Hoffman Allison K
Harvard Law School, Petrie-Flom Center for Health Law Policy, Biotechnology and Bioethics, USA.
Am J Law Med. 2010;36(1):7-77. doi: 10.1177/009885881003600101.
The 2010 federal health insurance reform act includes an individual mandate that will require Americans to carry health insurance. This article argues that even if the mandate were to catalyze universal health insurance coverage, it will fall short on some of the policy objectives many hope to achieve through a mandate if implemented in a fragmented insurance market. To uncover this problem, this article sets forth a novel framework that disentangles three different policy objectives the individual mandate can serve. Namely, supporters of the mandate might hope for it to: (1) facilitate greater health and financial security for the uninsured ("paternalism"); (2) eliminate inefficiencies in health care delivery and financing ("efficiency"); and/or (3) require the healthy to buy insurance to help fund medical care for the sick ("health redistribution"). Health redistribution--the primary focus of this article--is a shifting of wealth from the healthy to the sick through the mechanism of risk pooling. Many see health redistribution as a means to enable all Americans to more equitably access medical care on the basis of need, rather than on the basis of ability or willingness to pay. Drawing on evidence from the implementation of an individual mandate in Massachusetts's health reform in 2006, this article reveals that the fragmented American health insurance market will thwart the mandate's ability to achieve these objectives- in particular the goal of health redistribution. Fragmentation is an atomization of the insurance market into numerous risk pools that has been driven by market competition and regulation. It prevents Americans from sharing broadly in the risk of poor health and, in doing so, entrenches a system where access to medical care remains tied to ability to pay and individualized characteristics. The final section of this article examines how various policies, including some in the new law (e.g., insurance regulation and exchanges) and others not (e.g., expanded public insurance), can reduce fragmentation so that the mandate can successfully serve all desired objectives and in the process gain greater legitimacy over time.

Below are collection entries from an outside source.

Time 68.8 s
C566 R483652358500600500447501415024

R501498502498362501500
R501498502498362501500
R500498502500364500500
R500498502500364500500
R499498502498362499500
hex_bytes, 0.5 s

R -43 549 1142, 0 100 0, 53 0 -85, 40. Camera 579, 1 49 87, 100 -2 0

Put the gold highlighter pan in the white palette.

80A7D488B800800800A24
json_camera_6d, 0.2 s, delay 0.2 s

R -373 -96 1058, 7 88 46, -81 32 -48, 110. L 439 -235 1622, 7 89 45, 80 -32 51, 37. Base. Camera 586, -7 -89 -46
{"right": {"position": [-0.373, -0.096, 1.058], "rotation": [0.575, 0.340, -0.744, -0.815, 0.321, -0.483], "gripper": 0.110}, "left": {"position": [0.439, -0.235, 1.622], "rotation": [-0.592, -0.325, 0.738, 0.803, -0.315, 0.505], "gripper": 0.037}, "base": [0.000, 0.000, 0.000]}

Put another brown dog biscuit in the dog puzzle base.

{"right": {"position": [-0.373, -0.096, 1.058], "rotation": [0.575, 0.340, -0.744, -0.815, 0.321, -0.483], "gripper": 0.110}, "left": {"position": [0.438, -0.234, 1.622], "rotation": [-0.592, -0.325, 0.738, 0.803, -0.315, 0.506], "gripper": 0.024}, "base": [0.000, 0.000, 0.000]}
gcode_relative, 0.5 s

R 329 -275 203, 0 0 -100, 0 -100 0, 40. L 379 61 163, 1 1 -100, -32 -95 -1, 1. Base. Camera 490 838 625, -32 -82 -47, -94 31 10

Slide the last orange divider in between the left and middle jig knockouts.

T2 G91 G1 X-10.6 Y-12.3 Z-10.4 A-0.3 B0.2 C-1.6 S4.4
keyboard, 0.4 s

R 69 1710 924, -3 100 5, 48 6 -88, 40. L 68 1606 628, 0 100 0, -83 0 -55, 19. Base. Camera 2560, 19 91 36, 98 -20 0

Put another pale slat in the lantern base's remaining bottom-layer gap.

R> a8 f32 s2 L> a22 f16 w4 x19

2010年联邦医疗保险改革法案包含一项个人强制参保规定,该规定将要求美国人购买医疗保险。本文认为,即使这项强制参保规定能够促成全民医疗保险覆盖,但如果在分散的保险市场中实施,它将无法实现许多人希望通过强制参保规定达成的一些政策目标。为揭示这一问题,本文提出了一个新颖的框架,该框架梳理了个人强制参保规定能够服务的三个不同政策目标。具体而言,强制参保规定的支持者可能希望它能够:(1)为未参保者提供更强的健康和财务保障(“家长主义”);(2)消除医疗服务提供和融资中的低效率(“效率”);以及/或者(3)要求健康者购买保险,以帮助为患病者的医疗护理提供资金(“健康再分配”)。健康再分配——本文的主要关注点——是通过风险共担机制将财富从健康者转移到患病者。许多人将健康再分配视为一种手段,使所有美国人能够基于需求而非支付能力或意愿更公平地获得医疗护理。借鉴2006年马萨诸塞州医疗改革中个人强制参保规定的实施证据,本文揭示,分散的美国医疗保险市场将阻碍该强制参保规定实现这些目标的能力——尤其是健康再分配目标。分散是指保险市场被细分为众多风险池,这是由市场竞争和监管驱动的。它使美国人无法广泛分担健康状况不佳的风险,并且这样做会巩固一个医疗护理获取仍与支付能力和个体特征挂钩的体系。本文最后一部分探讨了各种政策,包括新法律中的一些政策(如保险监管和保险交易所)以及其他政策(如扩大公共保险),如何能够减少分散状况,以便强制参保规定能够成功实现所有期望的目标,并在此过程中随着时间推移获得更大的合法性。